Our colleague Angelique talks about the situation. pic.twitter.com/EbrpmZsJJ3
HEALTH
The ICRC, together with the Ukrainian Red Cross and other Red Cross partners, is helping people get timely access to medical care, including the wounded and sick. This includes supporting over 120 hospitals and health care facilities with medicines and supplies to help treat over 50,000 patients, providing over 2,000 first aid kits to the Ukrainian Red Cross and other first responders, and evacuating hundreds of wounded and sick by ambulance from conflict-affected areas for treatment. We are also helping care for the invisible wounds of the international armed conflict, with a psychosocial support hotline, psychosocial support sessions in displacement centres and psychosocial support trainings for Ukrainian Red Cross staff and volunteers.
Being injured or sick makes people vulnerable, especially when fighting is happening around them.
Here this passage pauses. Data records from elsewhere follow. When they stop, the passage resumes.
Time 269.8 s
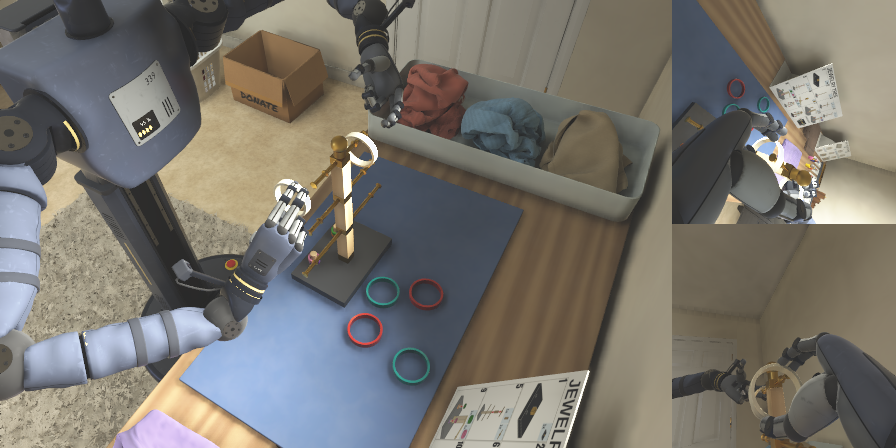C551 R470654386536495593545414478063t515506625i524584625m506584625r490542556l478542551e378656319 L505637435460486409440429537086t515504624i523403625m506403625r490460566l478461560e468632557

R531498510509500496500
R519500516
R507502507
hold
— ICRC (@ICRC) July 4, 2022
That's why we helped last week to evacuate injured & sick people from areas affected by fighting in the #Donbas region. pic.twitter.com/AEvvoJl7l7
ESSENTIAL INFRASTRUCTURE
The ICRC also stepped up its efforts to mitigate disruptions to essential services like water. This includes trucking water to areas affected by supply disruptions, providing water trucks and tanks to local service providers, and helping local water boards with water treatment chemicals and repairs. This work is benefiting millions of people directly affected by the conflict. The ICRC has also donated power generators to key facilities like health centres, water-pumping stations, and displacement centres and provided families in conflict-affected areas materials to repair their homes.
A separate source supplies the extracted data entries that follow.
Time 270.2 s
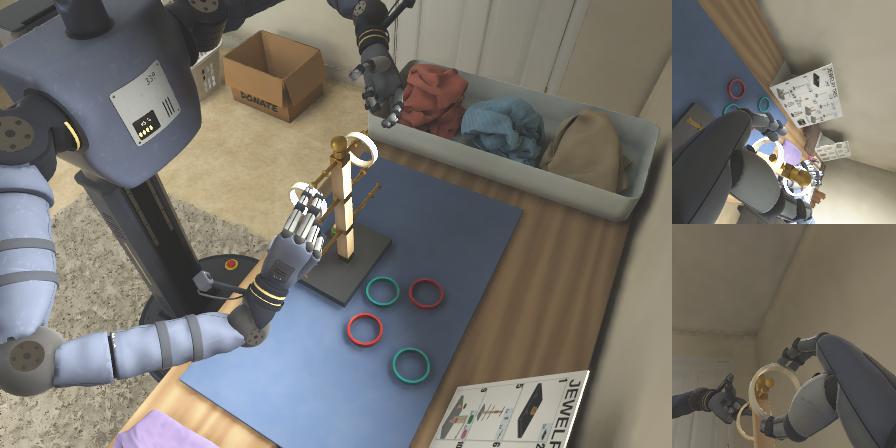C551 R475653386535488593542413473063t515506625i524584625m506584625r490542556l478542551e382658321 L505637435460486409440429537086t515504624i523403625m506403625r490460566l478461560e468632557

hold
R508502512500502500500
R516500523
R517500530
“We service over 2,000 km of pipes. We have a constant need for equipment”.
— ICRC Ukraine (@ICRC_ua) July 5, 2022
Last week, we delivered an excavator to the Kryvyi Rih water company.
We provide crucial water treatment material & equipment for utilities around #Ukraine.
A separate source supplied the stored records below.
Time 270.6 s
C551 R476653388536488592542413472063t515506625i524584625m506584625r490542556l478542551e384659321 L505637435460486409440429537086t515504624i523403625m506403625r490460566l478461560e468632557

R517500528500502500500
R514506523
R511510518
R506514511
Over 9 million people benefit from this. pic.twitter.com/d3DmFXG56S
PROTECTION OF CIVILIANS AND INTERNATIONAL HUMANITARIAN LAW
The ICRC continues to remind the parties to the international armed conflict in Ukraine of their obligations under international humanitarian law, or the laws of war. This is one of ICRC's less visible areas of work, but it is no less constant or vital. It means we speak directly and confidentially with the parties about their responsibility by law to protect civilians and the infrastructure they rely on as well as other protected groups like prisoners of war.
These bilateral, confidential conversations with the sides of the international armed conflict in Ukraine also allowed us to facilitate the evacuation of thousands of civilians from Mariupol and Sumy. It has also allowed us to start visiting some prisoners of war, which we are entitled to do under the Third Geneva Convention, and share news with their families. We continue to speak with the parties about our right to visit all prisoners of war held in relation to the international armed conflict in Ukraine, wherever they are held, as more families await for news from their loved ones.
RESTORING FAMILY LINKS
The ICRC set up a dedicated bureau of the Central Tracing Agency for the Ukraine crisis in 2022. The CTA Bureau collects, centralizes, and transmits information about the fate and whereabouts of people, both military and civilians deprived of their liberty, who have fallen in the hands of the enemy. Additionally, the CTA Bureau, in coordination with its wider network of ICRC delegations and Red Cross and Red Crescent national societies, helps any families who have been separated due to the conflict to find their missing relatives.